SWEET TOOTH
PROLOGUE
I closed my eyes as he pushed into me slowly. My breath caught in my throat and I felt myself quiver with pleasure as he started to move. The feeling of bliss was sweeter than chocolate icing and as warm and sticky as syrup.
“Oh, baby,” he groaned.
I opened my eyes, peeked at him and smiled.
He was so handsome I couldn't resist watching him a little. I sometimes doubted he was real.
With his thick curly brown hair and big brown eyes, he was like an enchanted prince.
A sexy, rated R one, though.
As he thrust into me again and again and the sound of our breath mingled in my ears and my body started to reach climax, shivering and quivering, I wondered how it was I could be this blessed.
Drew Liston – sexy, stunning and so-high-class that I was amazed he’d actually looked at me. He was the son of a super-wealthy freight tycoon and I was just the daughter of a grocer. But we had met through some crazy set of circumstances, and we loved each other.
“Oh, baby,” he panted as he started to come closer to climaxing. “Oh, you make me feel great...” he grunted, gritting his teeth as he came at the same second I did.
I felt my body shiver and then melt in bliss.
Later, as we lay beside each other, him stroking his hands through my thick chocolate-brown hair and me with my hand on that delicious body, I couldn't quite believe how lucky I was.
“Drew?”
“Mm?”
“It's just...so wonderful.”
He chuckled. “You make me feel great too,” he murmured.
I shook my head. It wasn't just how I felt now – stunning though that may be – it was everything. I felt so lucky to have him in my life.
“What?” he asked, leaning over to kiss my hair. I smiled.
“Nothing,” I said. I didn't know how to put it all into words.
He chuckled again.
We lay like that – like we always did – drowsing off. Then, like we always did, he slipped off the bed and washed himself, then came back and started to dress.
“Hungry?” he asked.
I smiled. “Always.”
We laughed together and he headed off into the gorgeous kitchen of his apartment to go and find us something small to eat. Grapes, usually, or whatever fruit or antipasto he happened to have in the house.
I lay back and looked up at the ceiling and thought I couldn't be more content.
When I left, driving back to my own small, rickety apartment at the edge of the more-salubrious area of town, I wondered – as always – what would happen.
Now, I know what happened. We attended a party at his uncle's home. Then, the next day, out of the blue, he mailed me.

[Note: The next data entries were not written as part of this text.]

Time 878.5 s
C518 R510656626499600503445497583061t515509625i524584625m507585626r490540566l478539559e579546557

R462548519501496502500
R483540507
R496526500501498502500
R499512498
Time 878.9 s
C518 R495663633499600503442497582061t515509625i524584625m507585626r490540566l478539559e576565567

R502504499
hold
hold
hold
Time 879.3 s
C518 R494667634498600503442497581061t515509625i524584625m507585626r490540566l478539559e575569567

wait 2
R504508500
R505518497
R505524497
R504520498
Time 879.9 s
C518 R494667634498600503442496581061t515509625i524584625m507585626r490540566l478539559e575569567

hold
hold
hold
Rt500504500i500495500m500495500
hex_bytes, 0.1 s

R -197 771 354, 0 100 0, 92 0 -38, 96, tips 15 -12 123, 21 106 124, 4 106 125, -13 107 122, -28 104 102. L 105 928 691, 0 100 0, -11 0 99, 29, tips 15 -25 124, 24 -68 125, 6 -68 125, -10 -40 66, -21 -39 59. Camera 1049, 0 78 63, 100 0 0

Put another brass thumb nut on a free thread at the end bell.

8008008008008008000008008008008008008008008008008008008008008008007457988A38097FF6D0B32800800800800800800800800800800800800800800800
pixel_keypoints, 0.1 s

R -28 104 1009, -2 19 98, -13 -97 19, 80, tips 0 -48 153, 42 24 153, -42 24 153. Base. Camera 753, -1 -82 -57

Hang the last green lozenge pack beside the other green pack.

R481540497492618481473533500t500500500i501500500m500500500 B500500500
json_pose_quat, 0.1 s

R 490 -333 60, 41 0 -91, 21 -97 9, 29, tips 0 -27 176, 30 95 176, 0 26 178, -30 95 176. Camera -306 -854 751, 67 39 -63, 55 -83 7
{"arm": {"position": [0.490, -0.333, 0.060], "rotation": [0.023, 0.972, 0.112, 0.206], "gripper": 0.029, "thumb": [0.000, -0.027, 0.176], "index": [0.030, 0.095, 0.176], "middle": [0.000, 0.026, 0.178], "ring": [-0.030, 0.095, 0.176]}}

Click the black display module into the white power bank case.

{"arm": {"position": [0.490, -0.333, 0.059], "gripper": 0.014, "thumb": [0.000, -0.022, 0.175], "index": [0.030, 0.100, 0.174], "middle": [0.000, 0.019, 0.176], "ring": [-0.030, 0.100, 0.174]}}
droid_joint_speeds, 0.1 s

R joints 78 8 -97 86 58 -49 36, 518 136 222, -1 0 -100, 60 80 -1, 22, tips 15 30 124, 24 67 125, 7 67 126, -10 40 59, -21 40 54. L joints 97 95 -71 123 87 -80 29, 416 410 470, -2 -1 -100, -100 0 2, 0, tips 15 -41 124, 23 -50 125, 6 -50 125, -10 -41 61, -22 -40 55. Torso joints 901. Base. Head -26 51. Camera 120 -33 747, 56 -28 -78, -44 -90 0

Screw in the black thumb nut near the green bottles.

We won't see each other again.
Just as weirdly as he had appeared in my life, he disappeared.
That was six years ago now, and part of me still hasn't gotten over it.
How do you get over something you can't understand? Impossible.
I sighed and stretched, reaching up to the ceiling. “I don't have time to just sit here,” I told myself. “Work again tomorrow.”
I stood and headed off to my study to prepare for tomorrow. As the owner of my own business – I'd finished chef school and now owned my own establishment, still paying it off – I couldn't take time to sit and wonder about how things might have turned out if things hadn't turned out the way they did.
I ran a hand down my angular, oval face and headed upstairs. I had tax reports to file, and accounts to fill in and bills to manage. I absolutely did not have time to indulge in wishful thinking. Because, however I might wish, I wasn't getting a second chance with him. Or was I? Only if the impossible happens.